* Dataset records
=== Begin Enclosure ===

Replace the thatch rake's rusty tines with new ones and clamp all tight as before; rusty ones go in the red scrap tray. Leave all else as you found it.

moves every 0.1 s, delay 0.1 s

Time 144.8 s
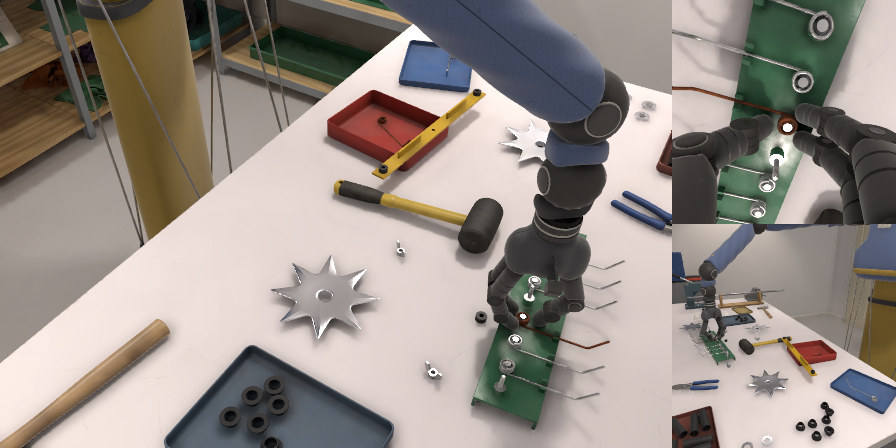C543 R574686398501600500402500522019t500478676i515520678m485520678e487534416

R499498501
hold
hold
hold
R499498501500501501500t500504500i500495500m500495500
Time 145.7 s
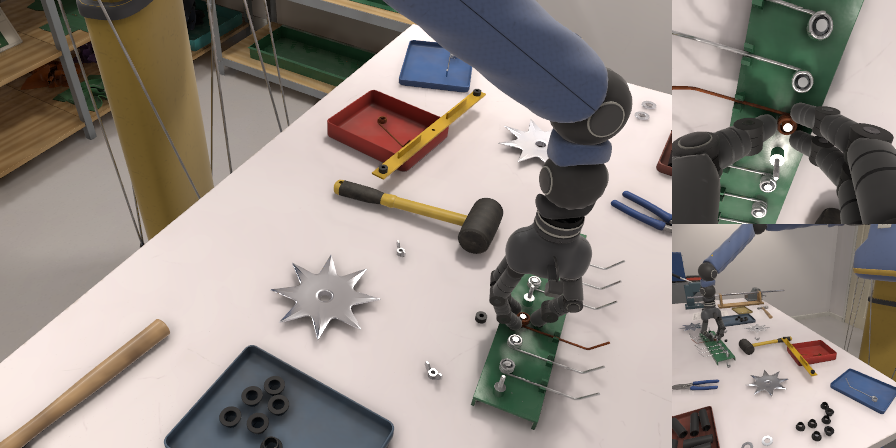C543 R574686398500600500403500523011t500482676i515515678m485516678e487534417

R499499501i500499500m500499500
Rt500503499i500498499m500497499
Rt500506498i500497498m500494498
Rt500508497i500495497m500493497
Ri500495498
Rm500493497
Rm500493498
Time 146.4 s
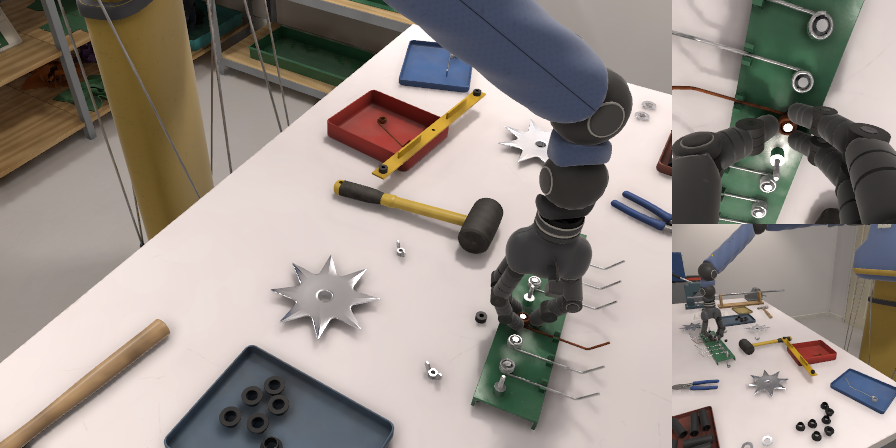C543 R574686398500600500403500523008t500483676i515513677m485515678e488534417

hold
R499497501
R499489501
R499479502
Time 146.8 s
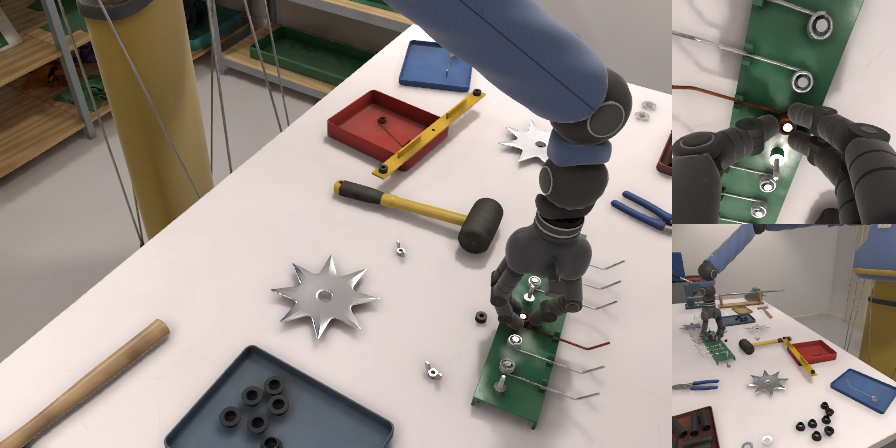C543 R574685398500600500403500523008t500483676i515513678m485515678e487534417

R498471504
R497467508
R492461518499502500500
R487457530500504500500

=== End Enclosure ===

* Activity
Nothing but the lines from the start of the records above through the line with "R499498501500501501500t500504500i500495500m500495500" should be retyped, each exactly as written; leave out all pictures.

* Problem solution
Replace the thatch rake's rusty tines with new ones and clamp all tight as before; rusty ones go in the red scrap tray. Leave all else as you found it.

moves every 0.1 s, delay 0.1 s

Time 144.8 s
C543 R574686398501600500402500522019t500478676i515520678m485520678e487534416

R499498501
hold
hold
hold
R499498501500501501500t500504500i500495500m500495500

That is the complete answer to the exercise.